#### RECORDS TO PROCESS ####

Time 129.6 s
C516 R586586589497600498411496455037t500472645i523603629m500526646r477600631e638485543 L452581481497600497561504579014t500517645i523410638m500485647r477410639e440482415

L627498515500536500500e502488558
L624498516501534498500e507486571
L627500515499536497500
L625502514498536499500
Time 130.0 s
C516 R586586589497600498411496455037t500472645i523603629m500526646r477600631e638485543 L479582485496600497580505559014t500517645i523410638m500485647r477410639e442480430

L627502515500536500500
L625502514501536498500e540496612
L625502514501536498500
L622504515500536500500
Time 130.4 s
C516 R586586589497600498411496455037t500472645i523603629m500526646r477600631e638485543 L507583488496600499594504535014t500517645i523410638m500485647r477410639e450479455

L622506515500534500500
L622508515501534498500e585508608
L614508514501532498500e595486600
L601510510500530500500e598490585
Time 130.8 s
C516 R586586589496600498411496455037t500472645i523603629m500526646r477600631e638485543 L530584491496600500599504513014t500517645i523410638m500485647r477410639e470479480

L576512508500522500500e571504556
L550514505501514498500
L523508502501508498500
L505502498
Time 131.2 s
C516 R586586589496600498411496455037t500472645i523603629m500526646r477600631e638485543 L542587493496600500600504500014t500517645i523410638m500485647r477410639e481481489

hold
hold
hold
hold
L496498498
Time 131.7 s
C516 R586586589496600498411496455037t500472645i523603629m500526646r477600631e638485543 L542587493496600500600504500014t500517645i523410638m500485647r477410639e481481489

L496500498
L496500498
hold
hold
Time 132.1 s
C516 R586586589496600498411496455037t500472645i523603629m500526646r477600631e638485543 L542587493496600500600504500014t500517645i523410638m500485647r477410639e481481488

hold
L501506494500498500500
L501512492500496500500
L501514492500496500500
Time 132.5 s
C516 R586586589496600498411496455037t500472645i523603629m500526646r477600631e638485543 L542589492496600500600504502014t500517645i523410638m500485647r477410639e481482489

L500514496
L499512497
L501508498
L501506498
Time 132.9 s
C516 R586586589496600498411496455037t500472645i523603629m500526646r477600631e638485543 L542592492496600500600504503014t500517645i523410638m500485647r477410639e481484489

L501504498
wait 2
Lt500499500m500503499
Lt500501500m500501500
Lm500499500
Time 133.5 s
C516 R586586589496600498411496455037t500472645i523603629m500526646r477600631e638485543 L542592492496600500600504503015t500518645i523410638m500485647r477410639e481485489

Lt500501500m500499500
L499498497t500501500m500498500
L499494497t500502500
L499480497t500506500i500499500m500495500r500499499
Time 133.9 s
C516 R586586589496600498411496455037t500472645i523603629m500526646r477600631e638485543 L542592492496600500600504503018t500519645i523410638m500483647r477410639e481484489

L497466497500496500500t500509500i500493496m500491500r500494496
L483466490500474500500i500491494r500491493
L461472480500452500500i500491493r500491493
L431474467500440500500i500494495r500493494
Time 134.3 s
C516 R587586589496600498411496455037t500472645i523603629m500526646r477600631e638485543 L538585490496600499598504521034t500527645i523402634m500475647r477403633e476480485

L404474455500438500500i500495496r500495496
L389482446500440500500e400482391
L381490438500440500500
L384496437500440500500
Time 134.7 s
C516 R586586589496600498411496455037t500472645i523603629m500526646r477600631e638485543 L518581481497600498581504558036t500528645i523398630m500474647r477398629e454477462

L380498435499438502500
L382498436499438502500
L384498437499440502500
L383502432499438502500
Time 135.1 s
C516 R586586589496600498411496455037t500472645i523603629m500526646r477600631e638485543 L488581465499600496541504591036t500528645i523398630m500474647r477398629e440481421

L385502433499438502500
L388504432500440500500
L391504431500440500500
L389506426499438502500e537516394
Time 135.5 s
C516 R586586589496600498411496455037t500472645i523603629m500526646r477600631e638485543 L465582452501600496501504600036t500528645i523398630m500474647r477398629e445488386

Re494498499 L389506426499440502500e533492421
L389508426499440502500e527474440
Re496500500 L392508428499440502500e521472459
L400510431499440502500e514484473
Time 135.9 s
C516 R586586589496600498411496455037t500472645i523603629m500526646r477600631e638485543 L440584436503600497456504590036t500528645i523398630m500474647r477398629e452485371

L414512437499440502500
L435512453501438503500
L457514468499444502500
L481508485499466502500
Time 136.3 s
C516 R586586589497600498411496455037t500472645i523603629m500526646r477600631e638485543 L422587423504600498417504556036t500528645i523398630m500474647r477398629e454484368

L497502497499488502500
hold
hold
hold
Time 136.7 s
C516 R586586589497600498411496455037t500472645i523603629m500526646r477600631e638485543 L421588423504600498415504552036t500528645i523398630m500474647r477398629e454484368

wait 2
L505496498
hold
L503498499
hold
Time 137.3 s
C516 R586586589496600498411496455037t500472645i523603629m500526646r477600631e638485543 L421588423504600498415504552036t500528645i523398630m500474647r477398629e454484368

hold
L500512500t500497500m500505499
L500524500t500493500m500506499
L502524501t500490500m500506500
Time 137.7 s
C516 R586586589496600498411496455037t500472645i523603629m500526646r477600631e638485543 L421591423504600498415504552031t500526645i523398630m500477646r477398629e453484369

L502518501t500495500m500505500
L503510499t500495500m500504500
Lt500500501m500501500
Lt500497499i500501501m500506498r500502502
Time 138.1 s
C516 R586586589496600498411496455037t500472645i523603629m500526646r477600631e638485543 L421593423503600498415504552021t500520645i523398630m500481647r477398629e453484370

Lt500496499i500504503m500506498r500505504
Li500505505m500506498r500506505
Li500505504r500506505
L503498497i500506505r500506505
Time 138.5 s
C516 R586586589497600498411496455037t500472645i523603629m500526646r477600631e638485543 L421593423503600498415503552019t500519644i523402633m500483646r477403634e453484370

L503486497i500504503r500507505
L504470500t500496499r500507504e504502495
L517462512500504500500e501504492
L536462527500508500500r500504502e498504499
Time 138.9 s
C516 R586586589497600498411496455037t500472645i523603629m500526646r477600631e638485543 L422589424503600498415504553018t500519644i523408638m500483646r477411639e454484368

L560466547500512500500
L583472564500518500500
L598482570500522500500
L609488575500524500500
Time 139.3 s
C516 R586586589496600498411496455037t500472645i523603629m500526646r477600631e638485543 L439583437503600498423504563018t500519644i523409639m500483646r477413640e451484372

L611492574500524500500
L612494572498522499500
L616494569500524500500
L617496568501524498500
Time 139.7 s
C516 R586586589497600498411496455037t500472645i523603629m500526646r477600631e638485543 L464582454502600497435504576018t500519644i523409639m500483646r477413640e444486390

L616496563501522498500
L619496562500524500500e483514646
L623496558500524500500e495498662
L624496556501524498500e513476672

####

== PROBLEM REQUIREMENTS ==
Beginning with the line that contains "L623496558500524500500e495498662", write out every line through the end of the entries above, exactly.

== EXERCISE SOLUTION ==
L623496558500524500500e495498662
L624496556501524498500e513476672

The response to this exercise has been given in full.